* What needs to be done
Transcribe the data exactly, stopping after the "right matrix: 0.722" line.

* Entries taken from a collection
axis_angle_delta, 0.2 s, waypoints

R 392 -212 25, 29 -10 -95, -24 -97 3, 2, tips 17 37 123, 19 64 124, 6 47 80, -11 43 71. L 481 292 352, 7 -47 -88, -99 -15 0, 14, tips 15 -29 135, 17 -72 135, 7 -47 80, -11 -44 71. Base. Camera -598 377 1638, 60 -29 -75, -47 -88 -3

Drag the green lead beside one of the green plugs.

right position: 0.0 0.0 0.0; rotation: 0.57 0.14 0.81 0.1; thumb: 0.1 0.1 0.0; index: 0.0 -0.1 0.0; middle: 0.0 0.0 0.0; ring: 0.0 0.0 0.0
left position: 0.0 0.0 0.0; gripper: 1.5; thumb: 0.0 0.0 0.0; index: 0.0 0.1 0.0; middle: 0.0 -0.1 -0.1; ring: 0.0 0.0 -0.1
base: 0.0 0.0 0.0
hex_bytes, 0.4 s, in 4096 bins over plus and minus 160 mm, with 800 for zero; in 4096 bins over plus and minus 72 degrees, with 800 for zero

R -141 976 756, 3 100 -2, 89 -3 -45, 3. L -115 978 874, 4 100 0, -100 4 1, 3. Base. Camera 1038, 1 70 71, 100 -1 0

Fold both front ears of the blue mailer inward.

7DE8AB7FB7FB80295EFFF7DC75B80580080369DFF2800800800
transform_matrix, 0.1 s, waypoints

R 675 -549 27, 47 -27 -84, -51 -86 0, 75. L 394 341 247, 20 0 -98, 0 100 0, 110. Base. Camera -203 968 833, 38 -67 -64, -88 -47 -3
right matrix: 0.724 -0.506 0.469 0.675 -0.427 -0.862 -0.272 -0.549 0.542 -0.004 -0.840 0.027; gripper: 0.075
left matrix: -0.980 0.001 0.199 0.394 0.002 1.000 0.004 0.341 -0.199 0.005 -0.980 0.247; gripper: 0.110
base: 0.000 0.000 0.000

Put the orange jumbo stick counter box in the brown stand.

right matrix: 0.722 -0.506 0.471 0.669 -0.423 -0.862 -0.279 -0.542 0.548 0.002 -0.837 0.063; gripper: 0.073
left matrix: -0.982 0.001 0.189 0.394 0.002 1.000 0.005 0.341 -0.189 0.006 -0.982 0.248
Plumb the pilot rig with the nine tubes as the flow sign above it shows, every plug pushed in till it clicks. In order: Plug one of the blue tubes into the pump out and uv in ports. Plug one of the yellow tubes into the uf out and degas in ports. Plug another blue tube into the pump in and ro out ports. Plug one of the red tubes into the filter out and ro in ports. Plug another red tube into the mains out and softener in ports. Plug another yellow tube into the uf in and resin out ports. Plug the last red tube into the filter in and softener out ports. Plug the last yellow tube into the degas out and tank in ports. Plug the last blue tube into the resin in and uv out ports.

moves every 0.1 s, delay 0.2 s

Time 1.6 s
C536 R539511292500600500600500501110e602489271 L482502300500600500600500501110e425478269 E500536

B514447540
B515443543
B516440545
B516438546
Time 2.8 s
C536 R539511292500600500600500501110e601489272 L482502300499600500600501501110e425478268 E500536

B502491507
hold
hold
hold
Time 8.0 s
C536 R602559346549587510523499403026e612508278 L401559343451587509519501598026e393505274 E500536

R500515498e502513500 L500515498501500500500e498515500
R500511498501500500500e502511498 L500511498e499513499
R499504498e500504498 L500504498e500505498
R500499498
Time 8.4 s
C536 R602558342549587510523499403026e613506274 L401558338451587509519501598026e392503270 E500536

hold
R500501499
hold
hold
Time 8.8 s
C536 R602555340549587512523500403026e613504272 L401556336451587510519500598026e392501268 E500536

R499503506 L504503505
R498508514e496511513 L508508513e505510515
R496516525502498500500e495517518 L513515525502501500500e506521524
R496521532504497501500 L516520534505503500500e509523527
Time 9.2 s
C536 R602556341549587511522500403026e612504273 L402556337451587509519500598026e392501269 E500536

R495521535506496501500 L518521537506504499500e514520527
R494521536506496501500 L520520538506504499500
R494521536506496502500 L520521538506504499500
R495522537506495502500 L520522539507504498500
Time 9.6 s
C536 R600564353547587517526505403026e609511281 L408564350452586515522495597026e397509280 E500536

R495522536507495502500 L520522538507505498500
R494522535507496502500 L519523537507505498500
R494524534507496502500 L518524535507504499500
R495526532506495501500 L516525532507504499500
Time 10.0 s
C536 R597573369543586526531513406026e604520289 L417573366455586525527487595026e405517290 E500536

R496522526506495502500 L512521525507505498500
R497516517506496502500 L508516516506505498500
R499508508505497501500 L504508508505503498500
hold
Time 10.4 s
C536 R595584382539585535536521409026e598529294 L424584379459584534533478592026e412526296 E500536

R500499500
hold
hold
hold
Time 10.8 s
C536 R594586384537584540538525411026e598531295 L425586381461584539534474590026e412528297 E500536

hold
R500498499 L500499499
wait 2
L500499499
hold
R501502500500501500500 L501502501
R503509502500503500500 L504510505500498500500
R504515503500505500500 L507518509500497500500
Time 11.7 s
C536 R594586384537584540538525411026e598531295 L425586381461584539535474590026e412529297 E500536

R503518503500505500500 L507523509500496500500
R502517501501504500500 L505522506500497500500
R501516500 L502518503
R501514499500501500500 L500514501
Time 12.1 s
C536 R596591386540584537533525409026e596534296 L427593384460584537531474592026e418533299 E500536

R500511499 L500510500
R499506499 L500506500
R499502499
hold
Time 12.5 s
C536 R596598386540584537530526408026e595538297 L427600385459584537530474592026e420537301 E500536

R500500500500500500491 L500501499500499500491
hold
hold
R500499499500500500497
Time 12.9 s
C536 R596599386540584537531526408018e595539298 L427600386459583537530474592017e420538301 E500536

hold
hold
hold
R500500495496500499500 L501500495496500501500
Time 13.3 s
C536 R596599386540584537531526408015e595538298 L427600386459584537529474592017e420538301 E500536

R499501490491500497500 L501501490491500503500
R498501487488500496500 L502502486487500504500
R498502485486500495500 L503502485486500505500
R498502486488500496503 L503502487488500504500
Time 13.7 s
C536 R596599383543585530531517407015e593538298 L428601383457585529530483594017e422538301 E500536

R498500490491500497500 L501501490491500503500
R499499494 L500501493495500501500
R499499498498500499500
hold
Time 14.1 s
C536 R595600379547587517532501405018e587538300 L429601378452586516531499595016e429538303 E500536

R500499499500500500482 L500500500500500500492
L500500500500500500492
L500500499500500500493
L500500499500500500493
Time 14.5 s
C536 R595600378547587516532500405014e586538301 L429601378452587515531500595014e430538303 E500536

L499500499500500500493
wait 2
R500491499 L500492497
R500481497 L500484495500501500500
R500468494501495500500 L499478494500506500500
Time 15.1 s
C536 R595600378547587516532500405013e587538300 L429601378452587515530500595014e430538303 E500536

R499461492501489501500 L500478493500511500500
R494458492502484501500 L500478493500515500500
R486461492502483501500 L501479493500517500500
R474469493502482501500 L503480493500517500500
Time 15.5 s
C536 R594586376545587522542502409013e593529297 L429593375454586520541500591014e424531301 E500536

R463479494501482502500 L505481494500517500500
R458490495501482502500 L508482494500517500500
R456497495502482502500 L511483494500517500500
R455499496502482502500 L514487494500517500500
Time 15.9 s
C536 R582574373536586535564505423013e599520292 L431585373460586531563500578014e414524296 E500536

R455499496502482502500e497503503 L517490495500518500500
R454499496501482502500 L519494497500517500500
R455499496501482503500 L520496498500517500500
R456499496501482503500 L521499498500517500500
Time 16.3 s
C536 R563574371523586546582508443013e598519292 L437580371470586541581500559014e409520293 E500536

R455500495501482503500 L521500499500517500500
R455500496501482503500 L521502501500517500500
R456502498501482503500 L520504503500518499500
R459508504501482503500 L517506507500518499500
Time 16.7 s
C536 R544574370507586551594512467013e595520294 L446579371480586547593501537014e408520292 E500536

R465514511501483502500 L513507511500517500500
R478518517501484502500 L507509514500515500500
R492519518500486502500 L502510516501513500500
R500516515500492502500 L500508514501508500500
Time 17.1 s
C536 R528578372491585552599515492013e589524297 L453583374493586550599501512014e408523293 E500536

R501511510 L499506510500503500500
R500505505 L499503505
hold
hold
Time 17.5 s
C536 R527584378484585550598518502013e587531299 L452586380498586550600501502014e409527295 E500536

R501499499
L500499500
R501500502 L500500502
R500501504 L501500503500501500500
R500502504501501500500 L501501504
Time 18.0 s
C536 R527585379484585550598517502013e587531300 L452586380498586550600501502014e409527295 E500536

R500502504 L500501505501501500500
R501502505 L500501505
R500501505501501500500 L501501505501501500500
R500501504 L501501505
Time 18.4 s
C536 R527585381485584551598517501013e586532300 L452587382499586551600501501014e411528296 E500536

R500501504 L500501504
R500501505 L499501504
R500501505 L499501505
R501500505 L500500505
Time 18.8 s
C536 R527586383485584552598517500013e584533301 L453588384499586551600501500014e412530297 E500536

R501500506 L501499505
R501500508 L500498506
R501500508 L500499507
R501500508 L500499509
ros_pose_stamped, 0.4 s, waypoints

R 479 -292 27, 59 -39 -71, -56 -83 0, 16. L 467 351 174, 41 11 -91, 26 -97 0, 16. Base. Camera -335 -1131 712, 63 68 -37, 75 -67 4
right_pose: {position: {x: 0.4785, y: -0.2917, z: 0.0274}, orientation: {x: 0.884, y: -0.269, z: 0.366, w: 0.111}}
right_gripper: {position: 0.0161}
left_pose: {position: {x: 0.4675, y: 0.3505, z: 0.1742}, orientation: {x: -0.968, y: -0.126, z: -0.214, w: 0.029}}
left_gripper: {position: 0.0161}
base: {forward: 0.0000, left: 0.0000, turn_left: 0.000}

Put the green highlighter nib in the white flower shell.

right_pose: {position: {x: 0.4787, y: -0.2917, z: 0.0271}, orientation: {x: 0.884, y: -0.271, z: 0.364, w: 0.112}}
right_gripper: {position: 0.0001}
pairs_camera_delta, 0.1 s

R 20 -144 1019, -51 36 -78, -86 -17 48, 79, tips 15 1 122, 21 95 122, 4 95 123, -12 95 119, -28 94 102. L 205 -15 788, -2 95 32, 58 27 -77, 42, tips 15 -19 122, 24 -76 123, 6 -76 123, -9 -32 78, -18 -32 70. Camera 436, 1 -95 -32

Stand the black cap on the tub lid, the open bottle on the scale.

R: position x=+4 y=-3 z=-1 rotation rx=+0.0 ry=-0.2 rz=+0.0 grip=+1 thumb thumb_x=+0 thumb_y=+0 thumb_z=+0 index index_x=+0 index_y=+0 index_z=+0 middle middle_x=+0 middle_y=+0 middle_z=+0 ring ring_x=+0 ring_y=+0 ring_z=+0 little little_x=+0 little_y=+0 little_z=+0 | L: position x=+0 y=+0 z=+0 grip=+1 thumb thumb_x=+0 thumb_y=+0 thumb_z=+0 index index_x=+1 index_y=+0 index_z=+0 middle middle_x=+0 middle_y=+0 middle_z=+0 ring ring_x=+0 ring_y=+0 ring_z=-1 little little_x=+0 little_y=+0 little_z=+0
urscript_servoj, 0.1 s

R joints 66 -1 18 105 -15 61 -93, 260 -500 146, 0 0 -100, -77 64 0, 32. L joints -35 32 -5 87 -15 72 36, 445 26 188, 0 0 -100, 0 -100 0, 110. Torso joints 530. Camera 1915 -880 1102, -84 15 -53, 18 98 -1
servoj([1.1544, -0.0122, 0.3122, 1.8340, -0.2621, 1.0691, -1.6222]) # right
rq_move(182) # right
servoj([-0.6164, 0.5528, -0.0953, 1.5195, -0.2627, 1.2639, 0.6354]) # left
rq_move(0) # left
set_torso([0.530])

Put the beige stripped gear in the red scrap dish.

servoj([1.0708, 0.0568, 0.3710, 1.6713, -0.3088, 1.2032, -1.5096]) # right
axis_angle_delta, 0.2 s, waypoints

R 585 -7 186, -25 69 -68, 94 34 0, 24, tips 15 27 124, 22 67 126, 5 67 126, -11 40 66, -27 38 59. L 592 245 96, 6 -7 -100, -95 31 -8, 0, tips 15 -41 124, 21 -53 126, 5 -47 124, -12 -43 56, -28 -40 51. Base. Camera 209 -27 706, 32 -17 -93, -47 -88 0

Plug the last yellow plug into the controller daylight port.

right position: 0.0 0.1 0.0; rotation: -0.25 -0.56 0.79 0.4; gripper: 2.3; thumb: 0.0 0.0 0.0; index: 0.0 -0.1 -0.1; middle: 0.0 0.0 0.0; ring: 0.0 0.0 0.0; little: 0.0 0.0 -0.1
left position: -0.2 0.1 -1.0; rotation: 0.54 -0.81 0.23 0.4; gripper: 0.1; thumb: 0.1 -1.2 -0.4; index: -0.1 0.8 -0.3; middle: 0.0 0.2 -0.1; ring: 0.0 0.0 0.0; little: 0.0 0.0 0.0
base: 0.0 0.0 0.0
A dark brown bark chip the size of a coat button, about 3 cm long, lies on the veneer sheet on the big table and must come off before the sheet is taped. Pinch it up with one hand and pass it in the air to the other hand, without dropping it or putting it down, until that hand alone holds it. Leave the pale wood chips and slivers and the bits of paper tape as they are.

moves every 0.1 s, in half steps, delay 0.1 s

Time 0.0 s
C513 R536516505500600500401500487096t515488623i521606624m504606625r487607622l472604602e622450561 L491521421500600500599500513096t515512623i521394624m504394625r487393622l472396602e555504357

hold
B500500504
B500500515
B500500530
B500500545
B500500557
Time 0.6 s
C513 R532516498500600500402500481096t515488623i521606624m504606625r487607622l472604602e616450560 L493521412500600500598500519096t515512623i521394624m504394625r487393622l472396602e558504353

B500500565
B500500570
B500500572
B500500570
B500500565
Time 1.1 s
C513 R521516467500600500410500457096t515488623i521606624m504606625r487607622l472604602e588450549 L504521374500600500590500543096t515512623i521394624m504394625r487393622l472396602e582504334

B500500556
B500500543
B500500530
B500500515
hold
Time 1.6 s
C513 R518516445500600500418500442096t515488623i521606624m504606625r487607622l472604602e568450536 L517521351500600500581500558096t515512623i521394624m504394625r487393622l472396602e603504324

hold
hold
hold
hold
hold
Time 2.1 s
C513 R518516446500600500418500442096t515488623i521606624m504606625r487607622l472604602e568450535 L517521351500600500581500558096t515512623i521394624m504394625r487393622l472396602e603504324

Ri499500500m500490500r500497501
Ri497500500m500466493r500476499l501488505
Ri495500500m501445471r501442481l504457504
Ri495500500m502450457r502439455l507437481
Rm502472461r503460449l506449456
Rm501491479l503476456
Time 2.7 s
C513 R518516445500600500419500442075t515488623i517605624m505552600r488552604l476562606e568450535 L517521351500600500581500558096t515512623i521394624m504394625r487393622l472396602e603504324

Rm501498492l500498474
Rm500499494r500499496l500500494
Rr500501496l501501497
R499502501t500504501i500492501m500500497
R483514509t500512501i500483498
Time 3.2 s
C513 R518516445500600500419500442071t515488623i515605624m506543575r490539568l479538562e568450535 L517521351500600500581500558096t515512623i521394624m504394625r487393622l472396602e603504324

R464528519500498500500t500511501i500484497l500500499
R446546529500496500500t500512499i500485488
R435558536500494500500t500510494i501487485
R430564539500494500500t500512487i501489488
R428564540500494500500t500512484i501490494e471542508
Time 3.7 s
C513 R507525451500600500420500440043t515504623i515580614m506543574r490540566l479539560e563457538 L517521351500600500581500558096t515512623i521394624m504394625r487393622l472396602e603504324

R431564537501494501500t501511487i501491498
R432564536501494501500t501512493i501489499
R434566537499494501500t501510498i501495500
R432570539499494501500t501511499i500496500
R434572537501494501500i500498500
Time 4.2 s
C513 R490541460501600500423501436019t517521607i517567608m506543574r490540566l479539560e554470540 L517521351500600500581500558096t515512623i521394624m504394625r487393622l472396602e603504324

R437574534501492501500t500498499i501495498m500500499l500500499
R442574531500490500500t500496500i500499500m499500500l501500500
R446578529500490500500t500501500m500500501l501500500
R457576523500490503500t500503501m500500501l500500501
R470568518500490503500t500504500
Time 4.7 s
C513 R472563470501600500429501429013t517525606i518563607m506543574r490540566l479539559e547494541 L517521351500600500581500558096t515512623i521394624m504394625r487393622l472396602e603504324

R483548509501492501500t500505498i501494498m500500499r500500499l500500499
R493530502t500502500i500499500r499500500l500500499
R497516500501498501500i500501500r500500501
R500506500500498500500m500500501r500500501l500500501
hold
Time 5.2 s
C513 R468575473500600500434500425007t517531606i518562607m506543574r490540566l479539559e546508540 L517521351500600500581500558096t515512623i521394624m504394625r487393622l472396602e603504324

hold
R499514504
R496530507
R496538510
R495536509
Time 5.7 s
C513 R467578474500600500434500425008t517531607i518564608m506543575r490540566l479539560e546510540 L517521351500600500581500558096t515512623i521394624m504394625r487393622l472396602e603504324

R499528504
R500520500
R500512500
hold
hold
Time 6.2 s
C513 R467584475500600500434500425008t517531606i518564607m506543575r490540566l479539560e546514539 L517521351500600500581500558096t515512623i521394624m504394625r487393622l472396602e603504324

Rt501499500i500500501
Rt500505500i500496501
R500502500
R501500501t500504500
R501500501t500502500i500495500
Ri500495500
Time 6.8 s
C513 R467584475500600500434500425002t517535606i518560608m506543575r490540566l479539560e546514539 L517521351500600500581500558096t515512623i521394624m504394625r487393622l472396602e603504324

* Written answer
axis_angle_delta, 0.2 s, waypoints

R 392 -212 25, 29 -10 -95, -24 -97 3, 2, tips 17 37 123, 19 64 124, 6 47 80, -11 43 71. L 481 292 352, 7 -47 -88, -99 -15 0, 14, tips 15 -29 135, 17 -72 135, 7 -47 80, -11 -44 71. Base. Camera -598 377 1638, 60 -29 -75, -47 -88 -3

Drag the green lead beside one of the green plugs.

right position: 0.0 0.0 0.0; rotation: 0.57 0.14 0.81 0.1; thumb: 0.1 0.1 0.0; index: 0.0 -0.1 0.0; middle: 0.0 0.0 0.0; ring: 0.0 0.0 0.0
left position: 0.0 0.0 0.0; gripper: 1.5; thumb: 0.0 0.0 0.0; index: 0.0 0.1 0.0; middle: 0.0 -0.1 -0.1; ring: 0.0 0.0 -0.1
base: 0.0 0.0 0.0
hex_bytes, 0.4 s, in 4096 bins over plus and minus 160 mm, with 800 for zero; in 4096 bins over plus and minus 72 degrees, with 800 for zero

R -141 976 756, 3 100 -2, 89 -3 -45, 3. L -115 978 874, 4 100 0, -100 4 1, 3. Base. Camera 1038, 1 70 71, 100 -1 0

Fold both front ears of the blue mailer inward.

7DE8AB7FB7FB80295EFFF7DC75B80580080369DFF2800800800
transform_matrix, 0.1 s, waypoints

R 675 -549 27, 47 -27 -84, -51 -86 0, 75. L 394 341 247, 20 0 -98, 0 100 0, 110. Base. Camera -203 968 833, 38 -67 -64, -88 -47 -3
right matrix: 0.724 -0.506 0.469 0.675 -0.427 -0.862 -0.272 -0.549 0.542 -0.004 -0.840 0.027; gripper: 0.075
left matrix: -0.980 0.001 0.199 0.394 0.002 1.000 0.004 0.341 -0.199 0.005 -0.980 0.247; gripper: 0.110
base: 0.000 0.000 0.000

Put the orange jumbo stick counter box in the brown stand.

right matrix: 0.722 -0.506 0.471 0.669 -0.423 -0.862 -0.279 -0.542 0.548 0.002 -0.837 0.063; gripper: 0.073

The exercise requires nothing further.